É tradição, em ambiente alinhado, o prefeito de Gaspar ir e prestigiar a abertura dos trabalhos do ano legislativo na Câmara de Vereadores. É um gesto político. Foi o que aconteceu na sessão ordinária de terça-feira passada. Isto é notícia velha. Em 2023, com Ciro André Quintino, MDB, ensaiou quebrar a escrita. Mas, atrasado Kleber foi lá e pediu desculpas por ter outra agenda inadiável. Isto é observação da notícia velha.

Neste ano, com a presidência da Câmara do mais longevo dos vereadores, José Hilário Melato, PP, Kleber bateu ponto sem atraso, com o vice Marcelo de Souza Brick, PP à tiracolo e um séquito de meia dúzia de comissionados. Eles já sabem que é fim de festa e da improvável continuidade. Kleber fez um pronunciamento burocrático e desanimado como se lia na expressão corporal e no timbre da voz. Para conferir, o vídeo da fala dele está disponível no site da Câmara. 

E por quê disso? Kleber não tinha o que apresentar à cidade. E os cúmplices disso tudo estavam ali bem à sua frente: a Bancada do Amém, com onze (MDB, PP, PSD, PDT e PSDB) dos 13 vereadores. Não é à toa que ele agradeceu, penhoradamente, à “Casa” – onde já foi vereador e presidente dela -, e não exatamente à bancada governista que é no fundo a “Casa”. O que eles podem cobrar, enviam cópia dos papelinhos para os eleitores e eleitoras, mas ninguém é atendido na maioria dos casos, são as centenas de requerimentos.

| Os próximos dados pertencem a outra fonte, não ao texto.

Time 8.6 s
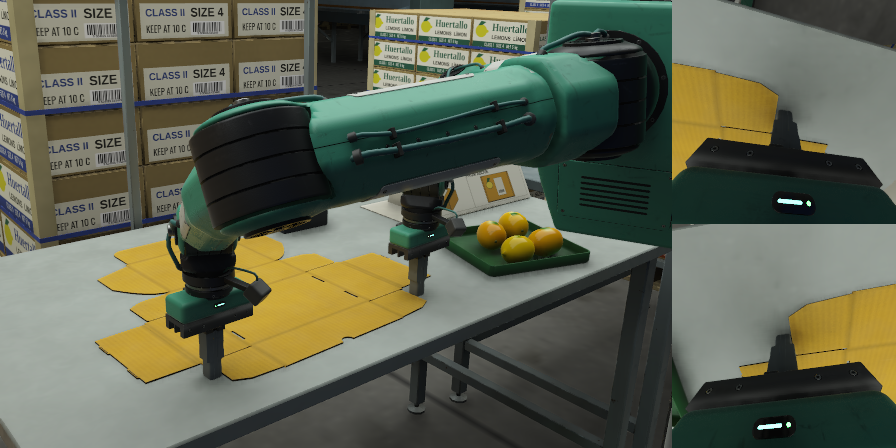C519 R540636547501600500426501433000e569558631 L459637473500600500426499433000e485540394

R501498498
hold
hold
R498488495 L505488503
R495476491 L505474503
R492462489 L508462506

O que um político de dois mandatos, com ampla maioria na Câmara, com o suposto candidato sucessor do seu legado faria neste ambiente político, que em tese, é a palanque da campanha da continuidade aos líderes políticos que sustentam o seu governo?  No mínimo, uma robusta prestação de contas dos sete anos de mandato, para que dela, não restasse a menor dúvida de que a cidade precisaria de continuidade de um modo de governar e produzir resultados positivos e atualizados para a sociedade. Mais do que isso: os que apoiaram o governo de Kleber, não precisariam passar vergonha ou perrengues na busca de votos e reeleição, neste caso o plano da maioria dos vereadores da base ali presente. 

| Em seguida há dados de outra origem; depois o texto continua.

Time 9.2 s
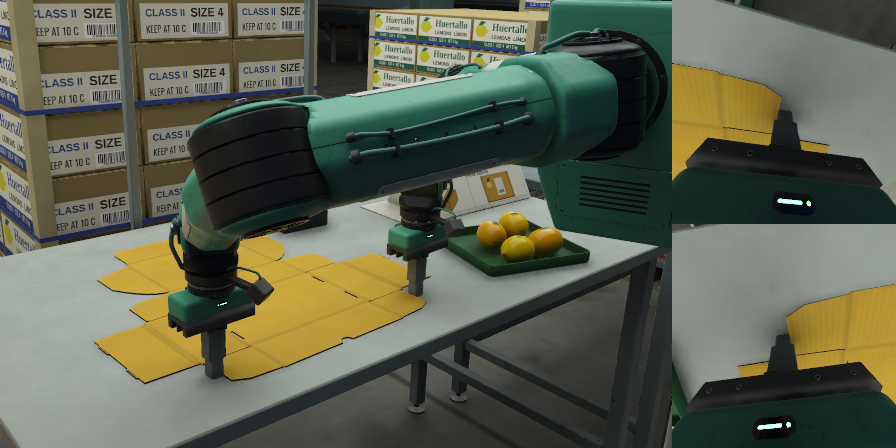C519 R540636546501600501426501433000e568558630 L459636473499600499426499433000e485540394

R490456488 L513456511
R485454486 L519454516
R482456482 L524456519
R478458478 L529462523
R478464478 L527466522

E olha que Kleber, ainda deixou escapar, que quer voltar a ser prefeito um dia de Gaspar para poder abrir o ano legislativo no futuro. Então…

PASSOU UMA BORRACHA NO PASSADO DE REALIZAÇÕES OU ELE JÁ SE DESBOTOU?

Retomando.

Mas, não. O prefeito Kleber criou um espetáculo virtual, para substituir a tradicional visível cortina de fumaça. 

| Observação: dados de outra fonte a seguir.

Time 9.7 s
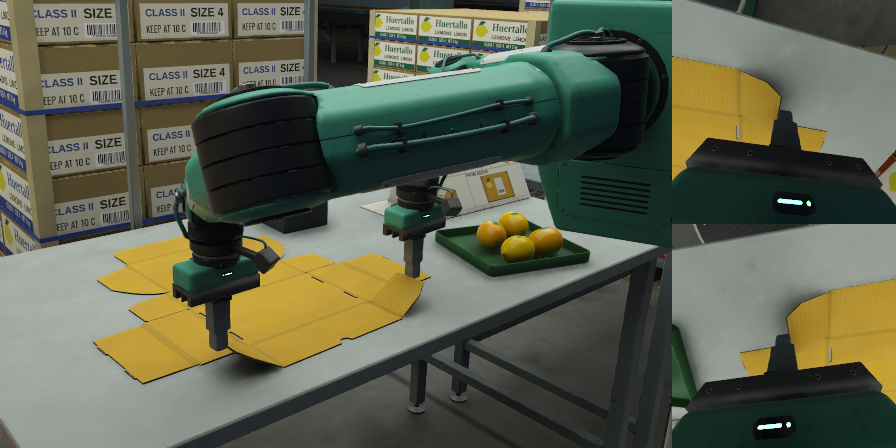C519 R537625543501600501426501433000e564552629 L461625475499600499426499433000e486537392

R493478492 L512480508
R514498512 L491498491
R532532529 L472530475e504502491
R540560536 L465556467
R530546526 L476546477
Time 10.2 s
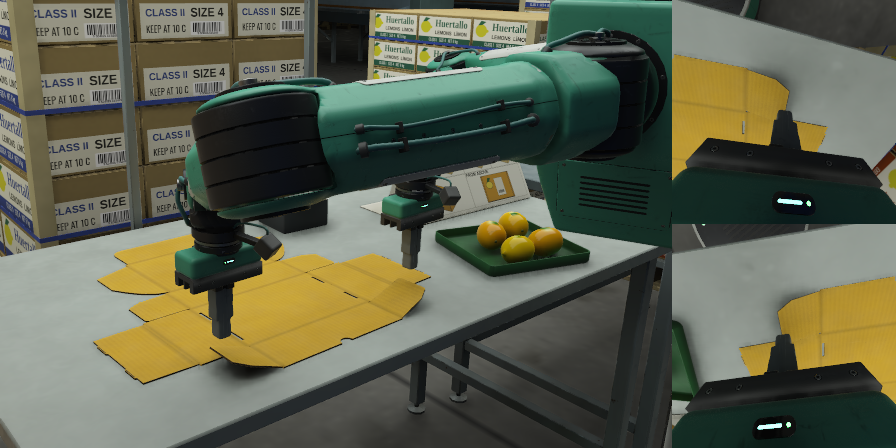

Segundo Kleber, o trabalho dele “não foi para o mandato, foi para o futuro da cidade, olhando para além do próprio do mandato [de oito anos, dez meses ainda por cumprir, menos de oito até as eleições]”, insistiu na redundância do nada. Para este “futuro” a que se referiu, certamente, vão ficar as dívidas e que ele próprio as escondeu, mas a revelou que os projetos que deixa são algo maior que R$100 milhões, a chamada de “Carta de Projetos”. Ou seja, vai deixar para o prefeito eleito em seis de outubro próximo amarrado, altas contas para pagar e cortando capim.

O que o prefeito Kleber, o ex-vice Luiz Carlos Spengler Filho, PP e o atual vice Marcelo fizeram de concreto para a cidade nestes mais de sete anos de mandato e Kleber esqueceu de tratar como legado?

Deixaram mal iniciado o Anel de Contorno – numa cidade caótica na mobilidade – e que tem o quilômetro mais caro que se tem notícia em Santa Catarina, R$12 milhões, isto há três anos atrás.

Não implantaram a coleta e o tratamento de esgotos. Não construíram ou permissionaram novos cemitérios e preferiram enfrentar o problema com mais taxas para forçar a vida de uma cremadora. Não solucionaram o problema o sistema de Transporte Coletivo local e só agora, depois de oito anos, tenta fazer isso e com propaganda de conquista. Ainda está na licitação.

Não deram transparência dos seus atos por mecanismos digitais amplos e acessíveis pelos cidadãos. Não atualizaram o Plano Diretor como manda a Lei, já que está defasado desde 2016 como rege o Estatuto das Cidades e com isso permitiram uma série de prejuízos e que se revelados a fundo, sãoi escândalos em estado puro, como revelaram as conversas cabulosas do seu braço mais direito e irmão de templo, Jorge Prucino Pereira, PSDB.

Não criaram a contingência no tratamento de água para atender à demanda de crescimento da cidade, dar segurança e atrair novos investimentos e moradores. Não sanearam as finanças e a gestão para resultados do Hospital de Gaspar, tornando-o um instrumento público de saúde eficaz para os doentes e os de baixa renda. Não diminuíram a longa fila de atendimento nos postinhos de saúde, Policlínica e exames especializados.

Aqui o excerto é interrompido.